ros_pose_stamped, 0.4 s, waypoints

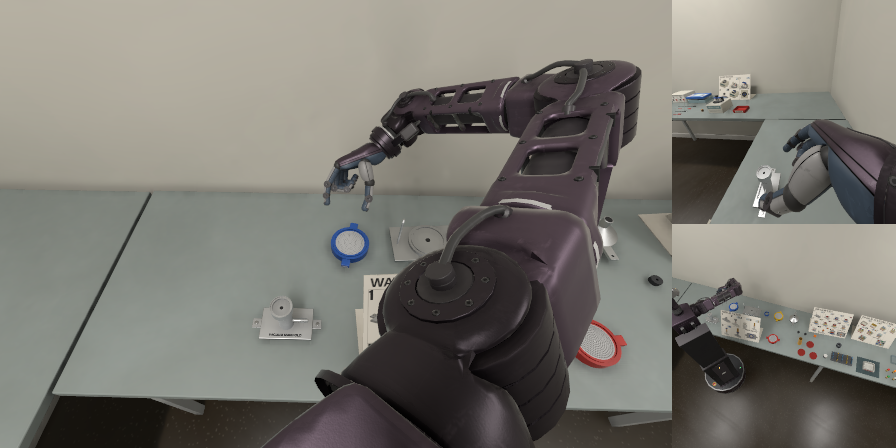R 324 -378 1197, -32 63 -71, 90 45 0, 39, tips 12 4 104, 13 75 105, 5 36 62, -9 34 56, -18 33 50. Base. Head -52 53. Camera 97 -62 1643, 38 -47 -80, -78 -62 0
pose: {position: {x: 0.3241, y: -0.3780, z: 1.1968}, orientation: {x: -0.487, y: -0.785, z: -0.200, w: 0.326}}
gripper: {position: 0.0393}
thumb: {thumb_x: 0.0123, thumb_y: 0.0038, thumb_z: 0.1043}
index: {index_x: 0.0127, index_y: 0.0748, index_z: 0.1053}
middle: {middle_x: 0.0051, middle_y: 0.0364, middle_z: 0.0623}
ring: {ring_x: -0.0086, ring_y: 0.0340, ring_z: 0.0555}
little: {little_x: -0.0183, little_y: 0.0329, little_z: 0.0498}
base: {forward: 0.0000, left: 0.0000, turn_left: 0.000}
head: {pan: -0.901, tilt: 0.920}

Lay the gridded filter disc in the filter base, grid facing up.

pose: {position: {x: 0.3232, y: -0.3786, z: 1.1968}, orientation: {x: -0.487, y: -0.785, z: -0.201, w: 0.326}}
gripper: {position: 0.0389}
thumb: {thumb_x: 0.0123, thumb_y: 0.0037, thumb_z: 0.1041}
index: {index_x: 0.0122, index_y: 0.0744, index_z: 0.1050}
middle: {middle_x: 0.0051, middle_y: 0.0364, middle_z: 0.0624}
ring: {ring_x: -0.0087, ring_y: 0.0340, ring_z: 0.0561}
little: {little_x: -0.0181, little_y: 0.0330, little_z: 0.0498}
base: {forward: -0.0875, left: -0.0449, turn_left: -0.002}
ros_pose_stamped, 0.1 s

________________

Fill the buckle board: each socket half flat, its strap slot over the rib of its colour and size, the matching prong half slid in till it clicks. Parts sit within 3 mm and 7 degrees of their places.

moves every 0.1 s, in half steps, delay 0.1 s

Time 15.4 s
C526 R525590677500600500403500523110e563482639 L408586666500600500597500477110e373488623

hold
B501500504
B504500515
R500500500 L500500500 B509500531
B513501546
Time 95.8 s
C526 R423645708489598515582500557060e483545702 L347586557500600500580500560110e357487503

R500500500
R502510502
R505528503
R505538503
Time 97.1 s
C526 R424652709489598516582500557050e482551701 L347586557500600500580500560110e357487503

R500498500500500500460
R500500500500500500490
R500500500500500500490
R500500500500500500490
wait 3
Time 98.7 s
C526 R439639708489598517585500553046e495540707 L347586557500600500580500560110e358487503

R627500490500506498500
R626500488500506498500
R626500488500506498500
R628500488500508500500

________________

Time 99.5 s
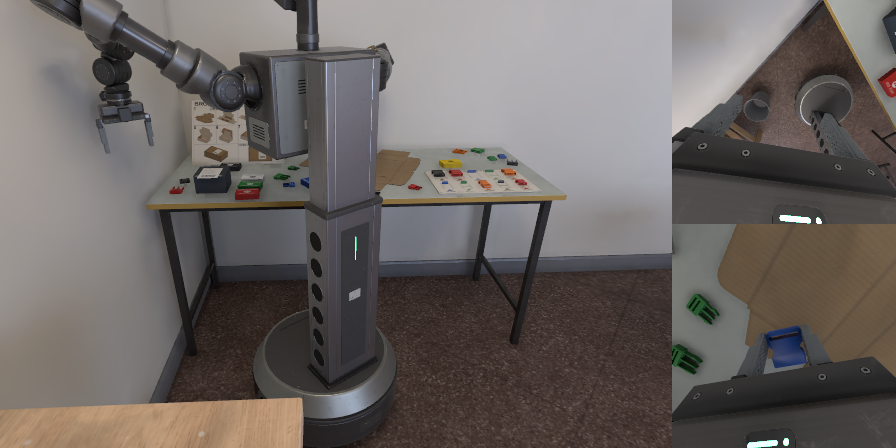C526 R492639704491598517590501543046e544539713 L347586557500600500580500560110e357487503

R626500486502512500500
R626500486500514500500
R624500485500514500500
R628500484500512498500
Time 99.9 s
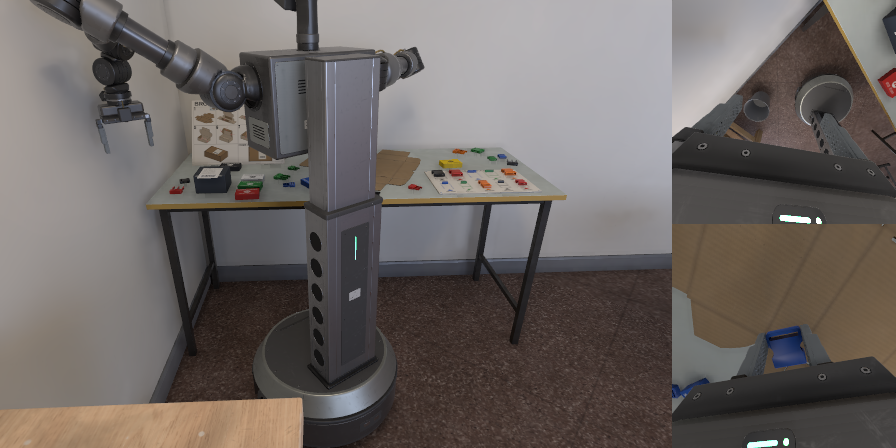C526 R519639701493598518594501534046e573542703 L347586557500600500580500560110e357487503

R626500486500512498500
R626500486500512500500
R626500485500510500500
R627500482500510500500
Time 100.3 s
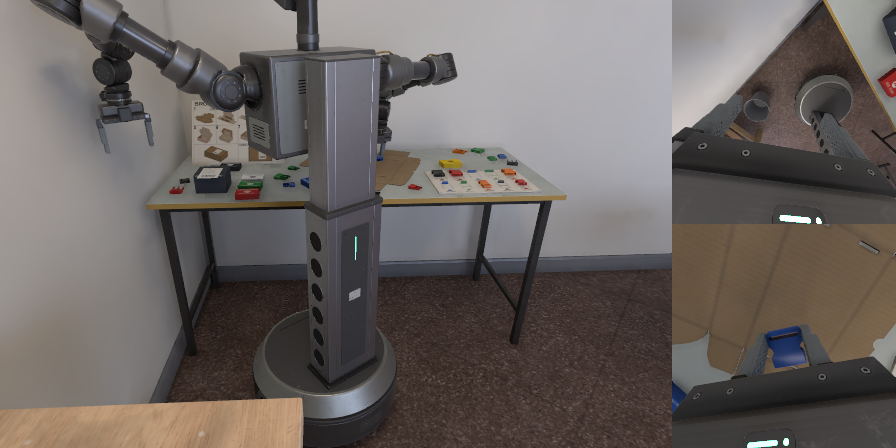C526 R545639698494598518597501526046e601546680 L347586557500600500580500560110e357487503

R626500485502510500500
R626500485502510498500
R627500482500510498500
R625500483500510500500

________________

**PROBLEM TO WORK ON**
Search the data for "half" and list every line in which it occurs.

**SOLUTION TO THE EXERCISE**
Fill the buckle board: each socket half flat, its strap slot over the rib of its colour and size, the matching prong half slid in till it clicks. Parts sit within 3 mm and 7 degrees of their places.
moves every 0.1 s, in half steps, delay 0.1 s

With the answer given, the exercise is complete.